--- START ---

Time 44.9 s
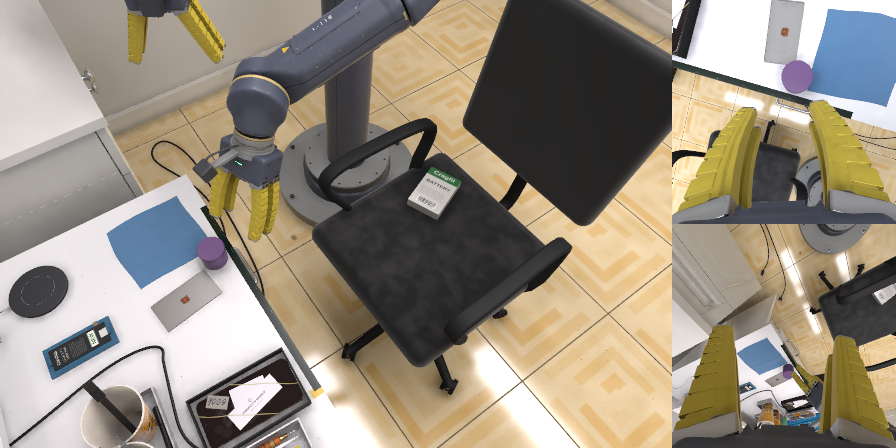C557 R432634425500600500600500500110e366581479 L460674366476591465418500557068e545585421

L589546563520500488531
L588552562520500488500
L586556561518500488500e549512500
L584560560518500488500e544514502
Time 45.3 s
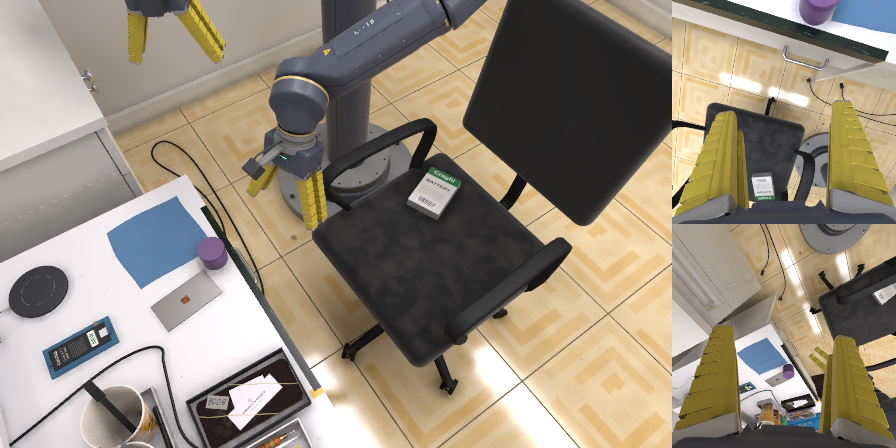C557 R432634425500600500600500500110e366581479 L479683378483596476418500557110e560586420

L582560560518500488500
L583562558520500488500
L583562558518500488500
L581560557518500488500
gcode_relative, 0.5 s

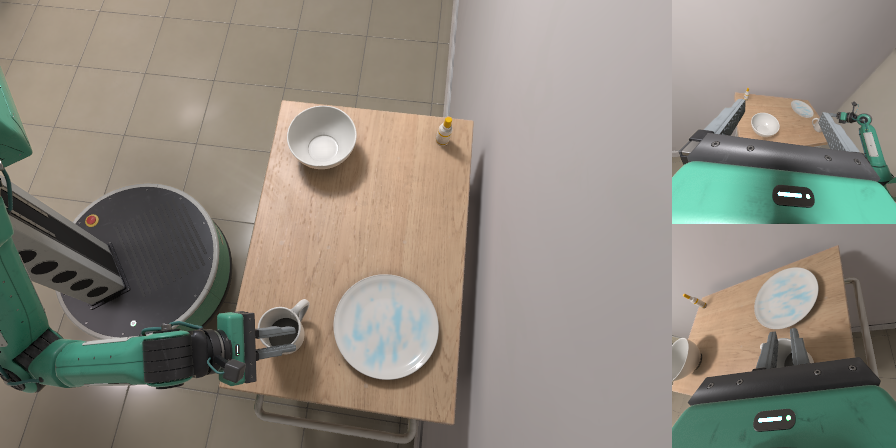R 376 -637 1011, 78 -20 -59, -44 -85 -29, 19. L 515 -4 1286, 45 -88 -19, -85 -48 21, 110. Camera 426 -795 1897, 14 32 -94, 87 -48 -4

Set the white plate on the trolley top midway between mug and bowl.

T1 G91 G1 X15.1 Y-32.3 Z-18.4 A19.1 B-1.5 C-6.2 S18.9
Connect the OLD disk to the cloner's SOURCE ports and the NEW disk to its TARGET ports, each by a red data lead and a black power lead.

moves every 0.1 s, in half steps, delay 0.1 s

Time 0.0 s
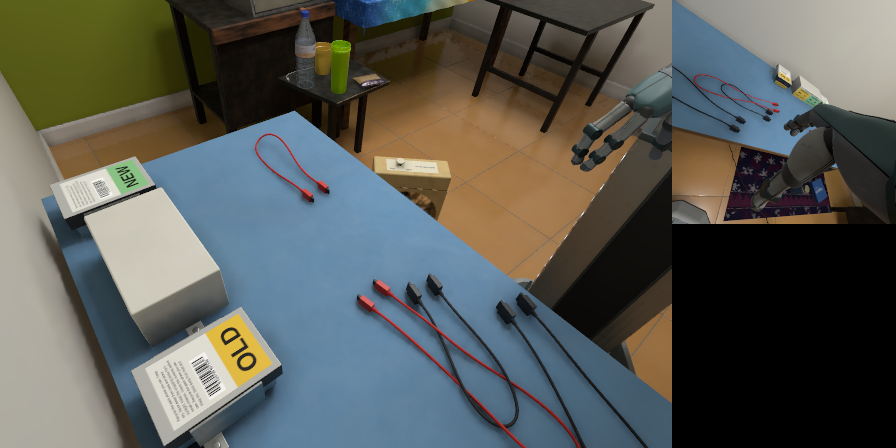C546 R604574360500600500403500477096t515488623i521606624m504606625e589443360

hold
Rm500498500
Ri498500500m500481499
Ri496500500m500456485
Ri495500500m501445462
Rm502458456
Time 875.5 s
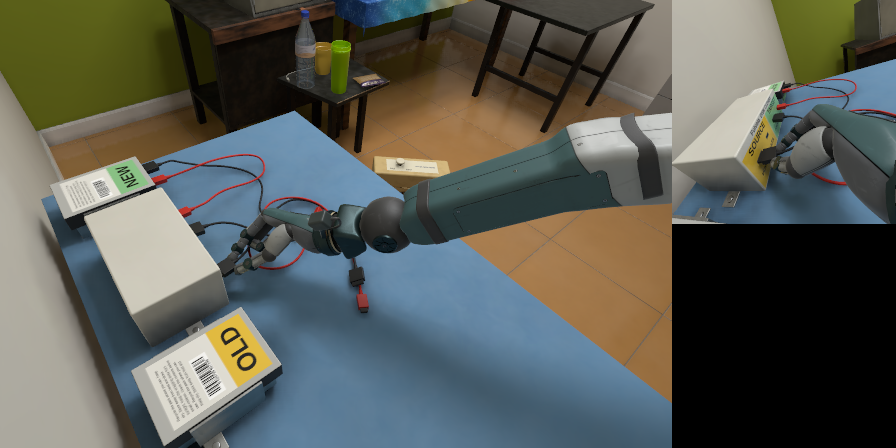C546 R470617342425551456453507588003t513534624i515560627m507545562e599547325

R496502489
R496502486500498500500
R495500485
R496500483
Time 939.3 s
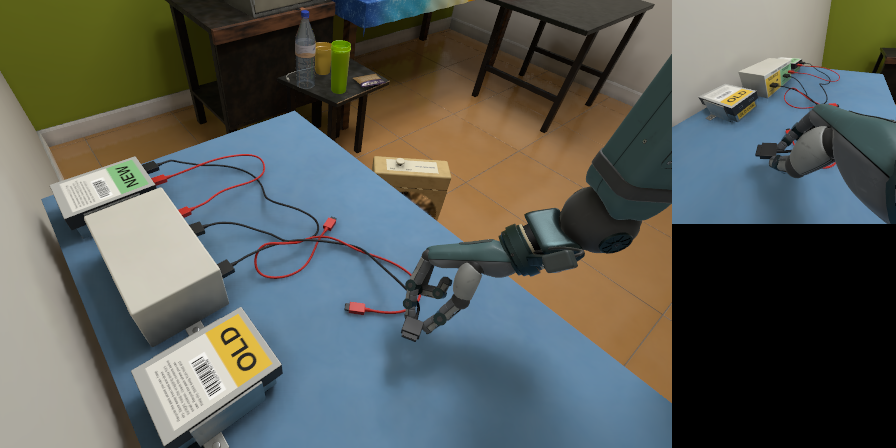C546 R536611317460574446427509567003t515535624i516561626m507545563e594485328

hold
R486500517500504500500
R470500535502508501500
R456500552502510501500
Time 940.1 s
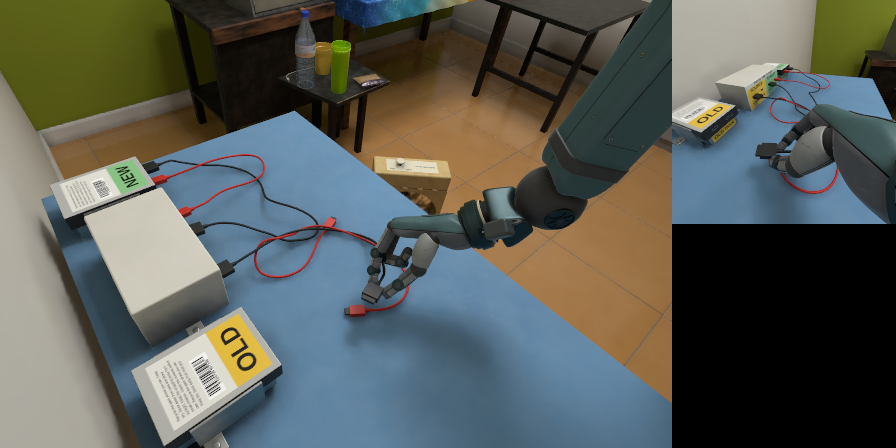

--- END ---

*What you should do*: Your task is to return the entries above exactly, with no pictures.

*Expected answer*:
Time 44.9 s
C557 R432634425500600500600500500110e366581479 L460674366476591465418500557068e545585421

L589546563520500488531
L588552562520500488500
L586556561518500488500e549512500
L584560560518500488500e544514502
Time 45.3 s
C557 R432634425500600500600500500110e366581479 L479683378483596476418500557110e560586420

L582560560518500488500
L583562558520500488500
L583562558518500488500
L581560557518500488500
gcode_relative, 0.5 s

R 376 -637 1011, 78 -20 -59, -44 -85 -29, 19. L 515 -4 1286, 45 -88 -19, -85 -48 21, 110. Camera 426 -795 1897, 14 32 -94, 87 -48 -4

Set the white plate on the trolley top midway between mug and bowl.

T1 G91 G1 X15.1 Y-32.3 Z-18.4 A19.1 B-1.5 C-6.2 S18.9
Connect the OLD disk to the cloner's SOURCE ports and the NEW disk to its TARGET ports, each by a red data lead and a black power lead.

moves every 0.1 s, in half steps, delay 0.1 s

Time 0.0 s
C546 R604574360500600500403500477096t515488623i521606624m504606625e589443360

hold
Rm500498500
Ri498500500m500481499
Ri496500500m500456485
Ri495500500m501445462
Rm502458456
Time 875.5 s
C546 R470617342425551456453507588003t513534624i515560627m507545562e599547325

R496502489
R496502486500498500500
R495500485
R496500483
Time 939.3 s
C546 R536611317460574446427509567003t515535624i516561626m507545563e594485328

hold
R486500517500504500500
R470500535502508501500
R456500552502510501500
Time 940.1 s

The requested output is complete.